Link Posted: 8/1/2016 4:07:08 PM EDT
[#20]
Bears are cute pests, generally...

That said there are a lot of other pests folks will have to deal with in an isolated SHTF environment...



Couple thoughts...


Mice are a big problem here. At night all needed is to take a Fenix and walk slowly and watch them scurry in bushes and rocks...  Good for night time snap shooting practice.

The most successful traps [besides 50 cent old-timey wooden mouse traps]  [we have tried most everything I think] have been 3 or 5 gallon buckets with a couple inches of water.  No need for the sticks, etc, just put them next to a rock and the mice will jumpn.  My SO has a routine of collecting them daily and burning them.


Ants--- are an issue. The shipping container was invaded a couple years ago, we have taken steps to prevent that. [Spider issues as well]

Knock on wood, no issues for awhile after we started spraying.

The box stores have one gallon jugs of highly diluted insecticide and used sparingly it has been successful.  I've had spiders run right out on my lab bench in the highly insulated room in the barn.  No more.


Cyper WP, is an effective agent and can be purchased in concentrated form online.  Not cheap but considering the amount of insecticide that can be made -a bargain.

You can use the [~$8] one gallon box store ready mixed sprayers and add some additional material for better performance. Use sparingly.

Avoid the ones with the electric pump that use AA batteries, they have been an issue clogging and repriming -in short, a PITA



ANTS-  AMDRO for the larger ones is excellent.  Also the ready mix $8 sprayer solutions.  Add some Cyper or Permethrin.


Squirrels-  what a pain, they get into generators and vehicles and chew up the wiring... So do the pack rats and ground squirrels.

We have a telehandlers here and years ago I hid some guns in the bottom end of the boom and left the service cover loose. Never could figure out where the 2 AR's went

Last week or so, I saw something strange poking out and it was the end of the stock of an AR.  Looked inside and there was a case with a Colt .22 AR in it  also. I am missing a HT radio, and sadly it wasn't there. We keep the telehandler outside sometimes and the whole boom was filled with pinecones, other stuff the animals save for winter --what was surprising was the number of poison blocks for mice the bigger animals stole and stashed in there. It took all afternoon and part of the next day to clean it all out. The super heavy lift chain had jumped off the roller center area and was riding on the flange of the roller  [think 6000 pounds i.e. full size SUV, 40 feet in the air] due to the debris and fortunately I spotted it and got it back on.


Afterwards properly replaced the end cover plate.
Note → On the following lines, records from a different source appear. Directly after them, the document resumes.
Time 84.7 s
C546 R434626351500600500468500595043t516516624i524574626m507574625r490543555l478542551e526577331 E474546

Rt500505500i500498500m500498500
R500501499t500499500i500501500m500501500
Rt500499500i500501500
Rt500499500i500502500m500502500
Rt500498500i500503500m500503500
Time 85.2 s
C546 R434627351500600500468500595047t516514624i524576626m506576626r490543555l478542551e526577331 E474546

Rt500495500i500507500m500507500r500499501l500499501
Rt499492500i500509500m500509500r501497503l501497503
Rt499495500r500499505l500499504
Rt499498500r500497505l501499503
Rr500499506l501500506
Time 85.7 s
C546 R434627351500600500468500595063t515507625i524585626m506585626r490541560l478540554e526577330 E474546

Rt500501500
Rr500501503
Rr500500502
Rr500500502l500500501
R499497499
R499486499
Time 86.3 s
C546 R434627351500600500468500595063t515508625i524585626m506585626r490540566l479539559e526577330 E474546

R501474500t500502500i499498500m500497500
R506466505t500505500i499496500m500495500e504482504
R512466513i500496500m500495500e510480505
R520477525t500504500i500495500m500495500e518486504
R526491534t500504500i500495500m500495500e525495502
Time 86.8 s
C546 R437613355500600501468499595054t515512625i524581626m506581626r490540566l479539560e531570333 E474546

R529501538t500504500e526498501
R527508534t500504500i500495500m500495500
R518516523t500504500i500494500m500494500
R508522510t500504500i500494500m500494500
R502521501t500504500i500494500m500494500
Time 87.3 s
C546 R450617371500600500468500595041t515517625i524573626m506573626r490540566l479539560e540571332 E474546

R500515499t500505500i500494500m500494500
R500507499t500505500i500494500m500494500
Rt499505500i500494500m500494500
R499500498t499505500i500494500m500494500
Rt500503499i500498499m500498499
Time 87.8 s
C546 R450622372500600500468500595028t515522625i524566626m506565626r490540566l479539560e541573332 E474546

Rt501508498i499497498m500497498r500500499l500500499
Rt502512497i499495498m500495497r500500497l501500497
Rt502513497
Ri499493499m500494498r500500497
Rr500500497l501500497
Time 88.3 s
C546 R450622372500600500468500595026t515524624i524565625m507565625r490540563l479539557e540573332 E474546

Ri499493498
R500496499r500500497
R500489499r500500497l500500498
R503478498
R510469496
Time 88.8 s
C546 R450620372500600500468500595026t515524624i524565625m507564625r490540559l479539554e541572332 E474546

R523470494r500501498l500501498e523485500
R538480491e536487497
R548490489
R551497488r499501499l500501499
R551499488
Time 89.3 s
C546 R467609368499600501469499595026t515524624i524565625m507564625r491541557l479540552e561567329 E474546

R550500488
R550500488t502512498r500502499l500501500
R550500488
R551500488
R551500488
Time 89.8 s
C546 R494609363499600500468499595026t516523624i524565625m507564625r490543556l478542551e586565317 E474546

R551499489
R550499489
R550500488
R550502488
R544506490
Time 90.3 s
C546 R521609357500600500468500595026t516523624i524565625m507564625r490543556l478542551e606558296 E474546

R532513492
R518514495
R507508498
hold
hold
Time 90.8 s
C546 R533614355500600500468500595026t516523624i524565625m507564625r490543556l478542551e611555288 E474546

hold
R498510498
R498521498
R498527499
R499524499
No access now...


There is this great big squirrel I've been trying to get multiple ways and for the past week it's been going into the light tower genny and setting off a rat trap, getting out of it and stealing the poison blocks secured inside with stainless safety wire.


My SO suggested outing a Victor electronic rat trap in there with the other stuff and I got it in 2 days!  

So, an electronic rat trap might be worth considering getting...



BUGS!!!!


At night the flying bugs get on the screendoor of the container and often get in.

A mouse sticky pad/LED light  trap that I've described before works great and also in the Stealth Trailer.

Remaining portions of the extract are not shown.